Let me ask you this: Why do we have so many other format specifiers but feel hesitant to add one more that has serious and real use cases? For instance, have you ever seen a Guid in this format: {0x00000000,0x0000,0x0000,{0x00,0x00,0x00,0x00,0x00,0x00,0x00,0x00}} (that is format = X).

Another question: What is the downside of adding this format? I am totally with you that we need to have a high bar for corlib but I believe I have made a good case here with so many use cases.

svick commented 3 years ago

@prezaei

The actual problem I am trying to solve right now is to pass shorter correlation id (x-correlation-id) headers between some of our Azure products. Today, we use the simple Guid.ToString("N"). That wastes bandwidth.

If you care about saving every byte of bandwidth, why are you using a globally unique identifier? Wouldn't an identifier that's unique just to your application serve you as well, while being much shorter?

On the other hand, I just googled "guid to short string" and it seems to be a relatively common problem (with base64 usually being the suggested solution).

Why do we have so many other format specifiers but feel hesitant to add one more that has serious and real use cases?

Maybe there was a reason for the other formats when they were first added. Maybe there still is. Or maybe they were a mistake. In any case, I don't that's really a justification to add one more format.

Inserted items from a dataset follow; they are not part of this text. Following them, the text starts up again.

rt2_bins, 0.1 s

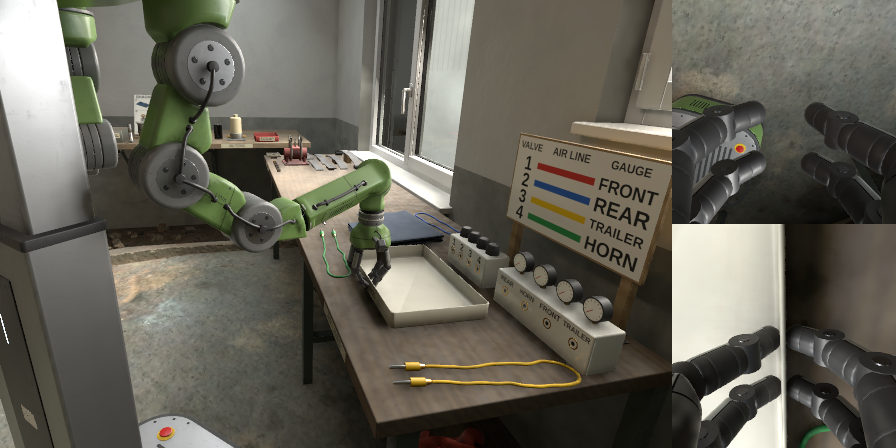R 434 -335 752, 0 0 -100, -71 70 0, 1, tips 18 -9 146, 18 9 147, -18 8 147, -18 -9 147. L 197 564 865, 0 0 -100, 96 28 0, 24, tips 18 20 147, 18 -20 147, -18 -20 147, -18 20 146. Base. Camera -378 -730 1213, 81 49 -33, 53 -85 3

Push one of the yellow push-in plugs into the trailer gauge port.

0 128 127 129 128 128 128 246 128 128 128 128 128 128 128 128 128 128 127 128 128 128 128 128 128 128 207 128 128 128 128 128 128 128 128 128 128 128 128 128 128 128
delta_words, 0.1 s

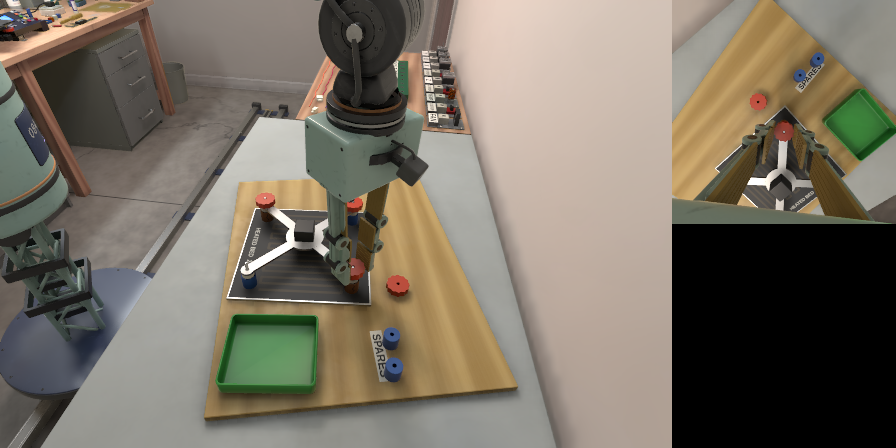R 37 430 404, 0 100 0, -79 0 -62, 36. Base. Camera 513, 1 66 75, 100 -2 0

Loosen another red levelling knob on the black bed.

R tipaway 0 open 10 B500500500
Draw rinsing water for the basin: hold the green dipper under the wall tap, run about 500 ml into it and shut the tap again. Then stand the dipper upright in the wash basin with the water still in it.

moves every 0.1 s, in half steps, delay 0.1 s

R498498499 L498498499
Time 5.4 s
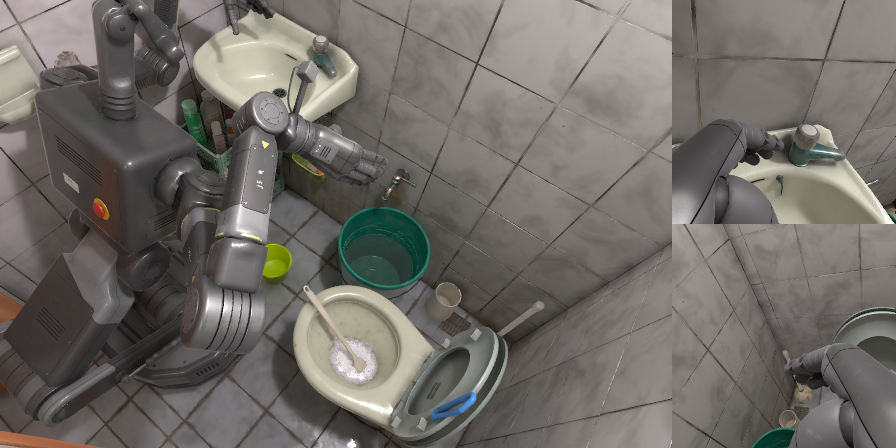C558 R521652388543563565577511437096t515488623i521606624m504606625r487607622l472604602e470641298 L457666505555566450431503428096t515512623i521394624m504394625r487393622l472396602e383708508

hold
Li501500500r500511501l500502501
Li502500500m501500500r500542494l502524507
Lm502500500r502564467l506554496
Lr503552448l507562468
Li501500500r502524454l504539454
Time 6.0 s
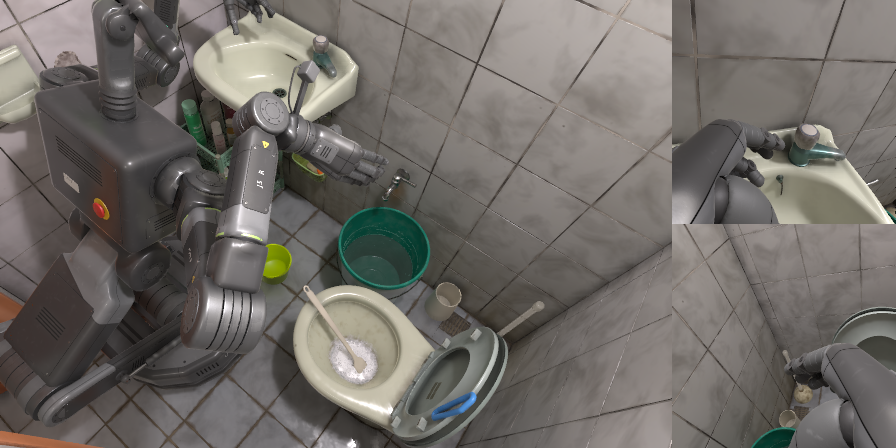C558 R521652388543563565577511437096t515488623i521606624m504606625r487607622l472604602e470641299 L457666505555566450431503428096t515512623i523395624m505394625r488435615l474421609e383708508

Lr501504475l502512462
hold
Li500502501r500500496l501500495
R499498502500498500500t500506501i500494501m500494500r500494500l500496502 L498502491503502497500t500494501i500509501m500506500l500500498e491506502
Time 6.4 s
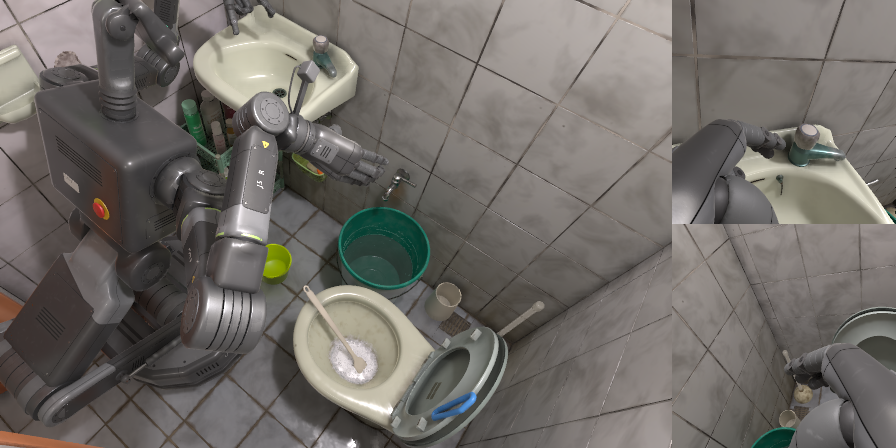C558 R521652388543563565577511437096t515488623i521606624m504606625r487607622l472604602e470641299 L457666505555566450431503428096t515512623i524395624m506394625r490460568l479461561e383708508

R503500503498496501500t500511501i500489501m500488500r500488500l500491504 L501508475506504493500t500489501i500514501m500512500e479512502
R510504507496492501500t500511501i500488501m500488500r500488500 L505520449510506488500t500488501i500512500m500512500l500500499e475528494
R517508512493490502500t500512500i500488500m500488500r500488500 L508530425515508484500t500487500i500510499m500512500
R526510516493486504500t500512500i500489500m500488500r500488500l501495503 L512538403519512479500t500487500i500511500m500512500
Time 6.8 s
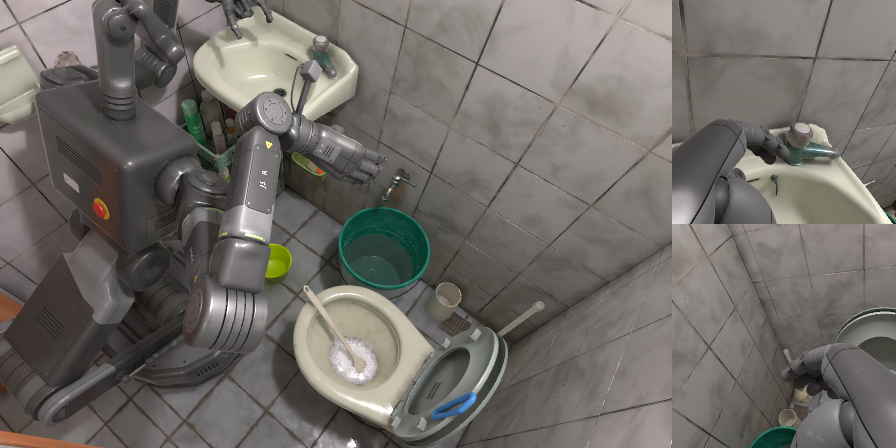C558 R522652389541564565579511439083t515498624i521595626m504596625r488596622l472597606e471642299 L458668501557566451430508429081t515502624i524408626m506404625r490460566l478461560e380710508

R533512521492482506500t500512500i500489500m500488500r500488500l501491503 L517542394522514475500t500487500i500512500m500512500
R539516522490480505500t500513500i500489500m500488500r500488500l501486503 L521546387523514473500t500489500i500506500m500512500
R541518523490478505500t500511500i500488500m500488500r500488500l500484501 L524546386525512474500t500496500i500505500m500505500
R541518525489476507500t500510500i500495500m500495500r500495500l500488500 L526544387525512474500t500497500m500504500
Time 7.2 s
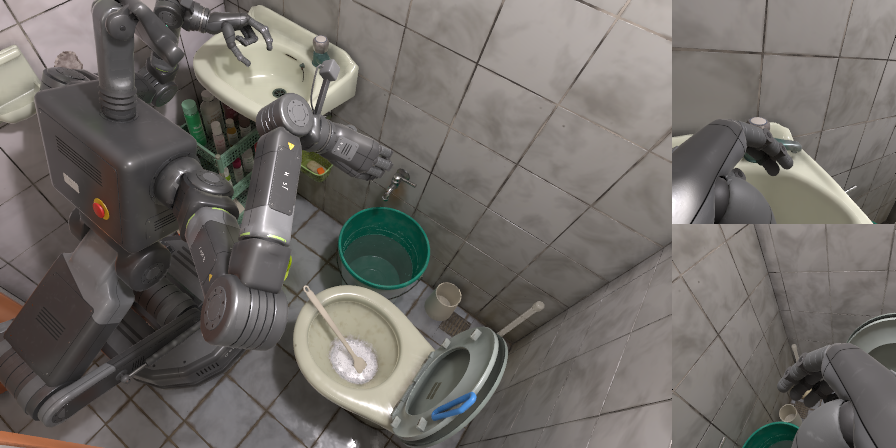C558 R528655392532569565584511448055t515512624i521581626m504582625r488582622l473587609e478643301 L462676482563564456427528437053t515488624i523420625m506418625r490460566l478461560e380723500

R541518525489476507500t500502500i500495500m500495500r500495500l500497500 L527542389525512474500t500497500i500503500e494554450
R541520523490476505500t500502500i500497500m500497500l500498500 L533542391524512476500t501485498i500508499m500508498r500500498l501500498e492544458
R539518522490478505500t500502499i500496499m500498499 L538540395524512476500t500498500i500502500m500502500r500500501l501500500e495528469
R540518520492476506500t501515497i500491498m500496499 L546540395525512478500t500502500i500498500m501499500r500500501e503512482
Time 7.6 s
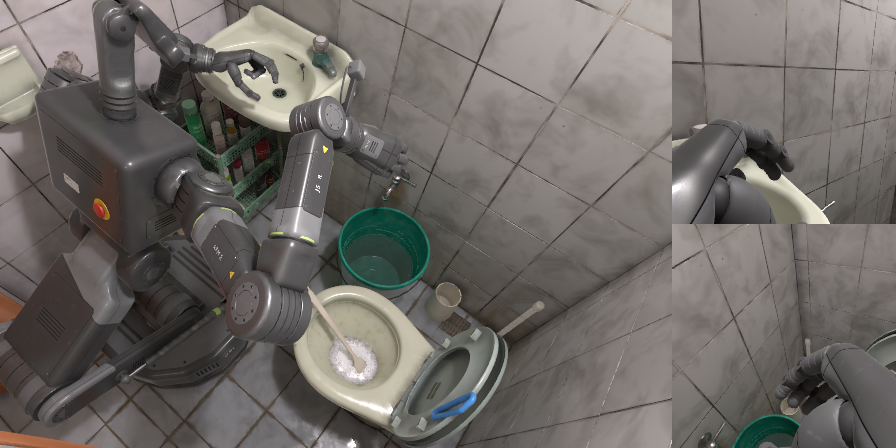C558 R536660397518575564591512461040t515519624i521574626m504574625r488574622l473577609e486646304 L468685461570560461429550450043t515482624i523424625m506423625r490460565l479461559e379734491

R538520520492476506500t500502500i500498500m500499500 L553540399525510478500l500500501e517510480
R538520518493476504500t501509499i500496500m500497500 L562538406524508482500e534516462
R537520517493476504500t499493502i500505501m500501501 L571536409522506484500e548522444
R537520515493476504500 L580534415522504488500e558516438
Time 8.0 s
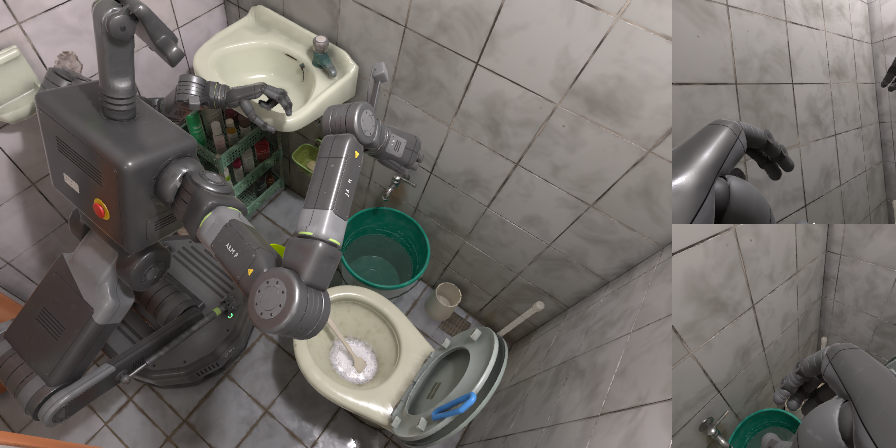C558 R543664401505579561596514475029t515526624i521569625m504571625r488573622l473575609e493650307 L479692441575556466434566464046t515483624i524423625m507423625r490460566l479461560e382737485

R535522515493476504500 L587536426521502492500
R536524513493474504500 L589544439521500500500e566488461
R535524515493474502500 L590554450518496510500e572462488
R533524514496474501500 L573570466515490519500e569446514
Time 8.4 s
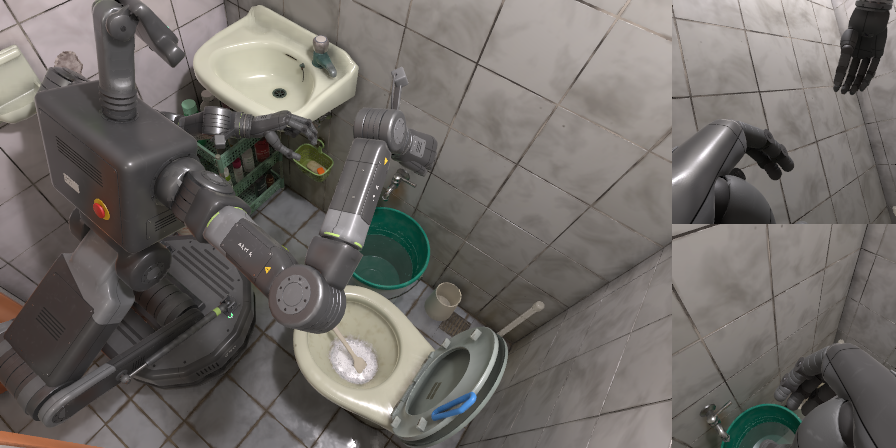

prezaei commented 3 years ago

@svick, still need something globally unique. This is not for a single application. It will potentially be used by all of Azure if I get my way. HTH

tannergooding commented 2 years ago

Agree with @GrabYourPitchforks that this seems like a very domain specific API and not something we'd be interested in expose on System.Guid directly.

Given that Guid can format to a Span<char>, Utf8Formatter can be used to format to a Span<byte>, and Base64Encoder likewise has APIs that can process a Span, you can already do this "allocation free" just potentially with an additional loop over what a custom implementation might provide/allow.